A fat depot surrounding the heart, known as epicardial adipose tissue (EAT), is likely contributing to the pathologic conditions leading to CVDs.
But it might also play a protective role during ischaemic events highlighting a complex role of EAT in heart homeostasis and disease.
Some studies report post-menopausal women having an increased EAT suggesting that changes in levels of of sex hormones affect EAT and may cause sex-specific contributions to metabolic diseases. Though EAT covers nearly 80% of a human heart, it is virtually absent in rodents.

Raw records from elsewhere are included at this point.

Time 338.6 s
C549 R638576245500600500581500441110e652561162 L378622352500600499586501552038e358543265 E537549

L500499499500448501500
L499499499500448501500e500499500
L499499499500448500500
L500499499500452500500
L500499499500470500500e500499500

Given the underexplored role of EAT in the pathology of CVDs, and the lack of animal models, human in vitro cardiovascular EAT model is necessary.

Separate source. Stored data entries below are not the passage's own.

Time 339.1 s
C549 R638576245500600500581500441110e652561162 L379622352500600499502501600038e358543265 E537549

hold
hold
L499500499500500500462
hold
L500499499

VEAT-chip proposes to develop the first human induced pluripotent stem cells (hiPSCs) derived, fully autologous, vascularized EAT-on-chip model. The project will start with establishing a novel protocol to obtain epicardial adipocytes.
Then, those cells will be integrated into hiPSCs derived cardiac-specific vessels-on-chip to generate a vascularized EAT-on-chip.

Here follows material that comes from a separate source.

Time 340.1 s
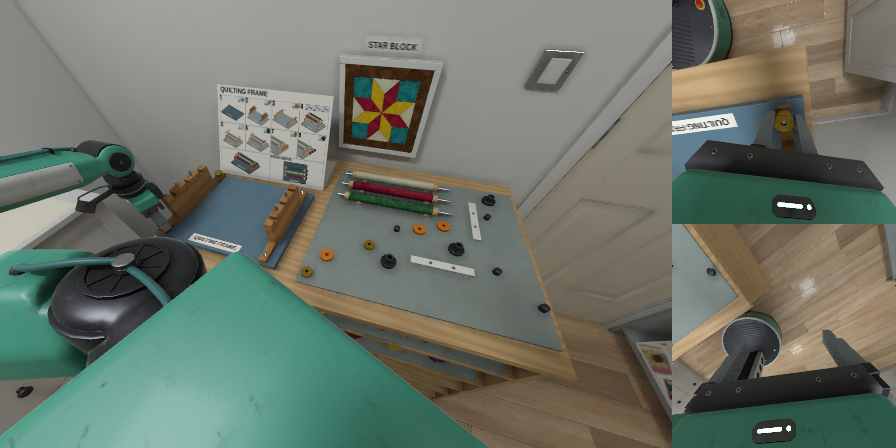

Given an undetermined role of sex hormones for EAT function and an unclear balance of protective and toxic effects of EAT in pathological settings, vEAT-chip will explore hormone- induced changes in function of EAT during homeostasis and stressed conditions.
In a final aim of the project, addition of cardiomyocytes (CMs) to the system will result in a model resembling a portion of the heart wall.
By combining novel hiPSCs differentiation protocols, organ-on-a-chip technologies, advanced microscopy techniques, and global transcriptome and secretome analysis, the VEAT-chip project will reveal EAT-associated factors affecting healthy function of cardiac-specific vessels and CMs.
Ultimately, VEAT-chip will provide a novel means to study cellular crosstalk and unravel mechanisms associated with cardiometabolic diseases.